Michael Fiore, M.D., M.P.H., Professor, Department of Medicine, Director, Center for Tobacco Research and Intervention, University of Wisconsin Medical School, Madison, Wisconsin
Chair, ICSH Cessation Subcommittee
Dr. Fiore began by informing the committee that he had met with Secretary Thompson the previous day and asked Dr. Fiore to thank committee members on his behalf for their time and commitment to the effort. Secretary Thompson sent his regrets that he could not join the meeting because of out-of -state travel.
The purpose of the day’s meeting was to finalize the recommendations and determine (a) whether the evidence base clearly supported each recommendation and (b) whether a strong enough case was being made in support of each recommendation.
Dr. Fiore reviewed the following features of the Action Plan:
Meaningful reductions in both tobacco use and the resultant burden of illness, premature death, and economic costs
Science-based
Address disparities
National in scope; regional in application
Public-private partnerships
Impact should be both immediate and sustained
Comprehensive and integrated
Securely funded
During the course of the day’s meeting, Dr. Fiore asked that each recommendation be discussed for approximately 20 minutes. Following these discussions, there would be an opportunity to identify possible new recommendations as well as an opportunity for the public to provide comments.

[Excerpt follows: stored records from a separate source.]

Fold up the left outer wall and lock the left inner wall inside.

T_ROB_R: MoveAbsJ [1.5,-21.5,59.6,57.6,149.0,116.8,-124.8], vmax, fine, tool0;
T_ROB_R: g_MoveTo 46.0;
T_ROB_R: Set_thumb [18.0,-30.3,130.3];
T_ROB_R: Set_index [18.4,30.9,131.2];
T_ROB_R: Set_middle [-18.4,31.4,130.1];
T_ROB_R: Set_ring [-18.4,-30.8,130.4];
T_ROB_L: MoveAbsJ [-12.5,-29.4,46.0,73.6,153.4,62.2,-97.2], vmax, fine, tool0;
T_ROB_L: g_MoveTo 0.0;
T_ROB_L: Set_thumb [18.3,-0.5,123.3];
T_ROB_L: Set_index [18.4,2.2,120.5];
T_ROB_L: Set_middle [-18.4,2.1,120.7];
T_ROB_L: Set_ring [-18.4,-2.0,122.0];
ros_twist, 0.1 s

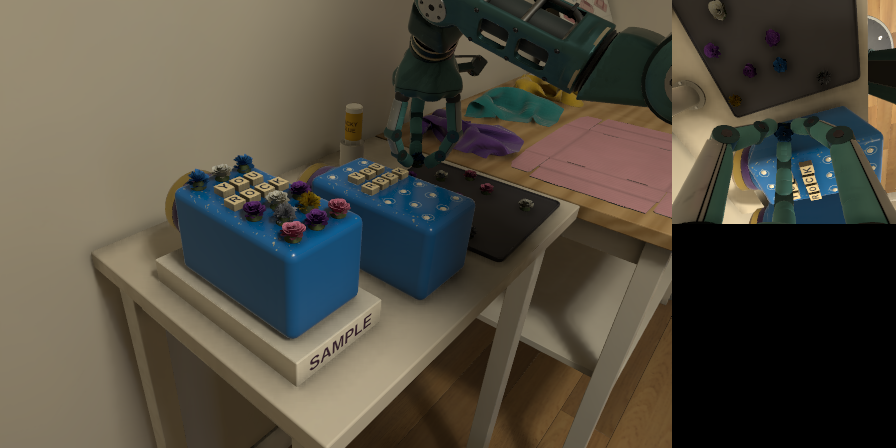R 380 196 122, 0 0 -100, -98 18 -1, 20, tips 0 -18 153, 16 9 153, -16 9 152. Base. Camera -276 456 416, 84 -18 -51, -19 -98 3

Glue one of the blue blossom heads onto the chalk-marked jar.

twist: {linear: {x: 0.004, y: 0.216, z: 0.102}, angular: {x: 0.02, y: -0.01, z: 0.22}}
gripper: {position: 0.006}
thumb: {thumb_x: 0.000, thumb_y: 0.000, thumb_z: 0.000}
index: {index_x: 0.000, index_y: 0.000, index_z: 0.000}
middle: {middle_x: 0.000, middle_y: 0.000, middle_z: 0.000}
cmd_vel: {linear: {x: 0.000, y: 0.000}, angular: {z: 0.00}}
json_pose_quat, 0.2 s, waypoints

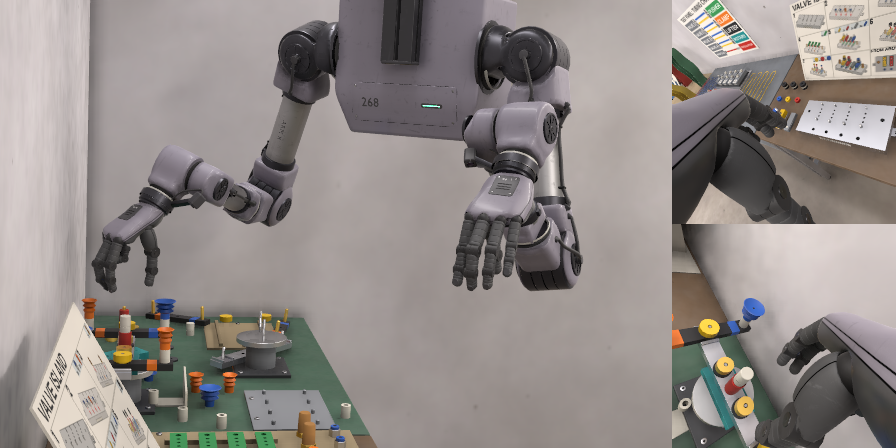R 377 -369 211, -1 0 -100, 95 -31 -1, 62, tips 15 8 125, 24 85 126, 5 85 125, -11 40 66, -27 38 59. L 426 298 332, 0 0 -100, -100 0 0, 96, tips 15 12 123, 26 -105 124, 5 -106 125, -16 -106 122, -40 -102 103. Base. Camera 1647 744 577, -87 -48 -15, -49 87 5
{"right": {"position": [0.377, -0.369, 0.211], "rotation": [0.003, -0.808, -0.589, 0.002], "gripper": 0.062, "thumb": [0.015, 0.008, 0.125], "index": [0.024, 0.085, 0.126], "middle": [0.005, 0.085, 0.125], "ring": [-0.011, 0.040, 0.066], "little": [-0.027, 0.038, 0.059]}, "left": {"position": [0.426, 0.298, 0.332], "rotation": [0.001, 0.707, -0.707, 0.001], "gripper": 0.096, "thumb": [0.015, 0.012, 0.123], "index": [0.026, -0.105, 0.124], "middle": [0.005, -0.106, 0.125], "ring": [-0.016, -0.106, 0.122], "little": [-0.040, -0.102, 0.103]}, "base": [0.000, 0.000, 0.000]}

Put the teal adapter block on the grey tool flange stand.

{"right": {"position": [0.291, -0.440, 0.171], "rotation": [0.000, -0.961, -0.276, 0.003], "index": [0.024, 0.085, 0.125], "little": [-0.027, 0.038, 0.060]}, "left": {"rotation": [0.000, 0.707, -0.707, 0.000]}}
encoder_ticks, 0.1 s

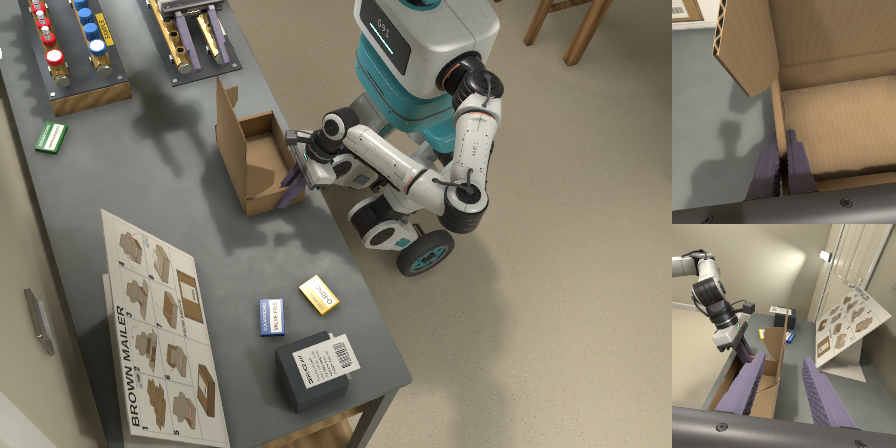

Following the meeting, staff would incorporate subcommittee comments, gather evidence supporting each of the recommendations, compile a complete bibliography, create an Executive Summary and present the final draft to the full Interagency Committee on Smoking and Health sometime during the first two weeks of February, 2003. Following this time frame, the report will be submitted to the Secretary by the end of February.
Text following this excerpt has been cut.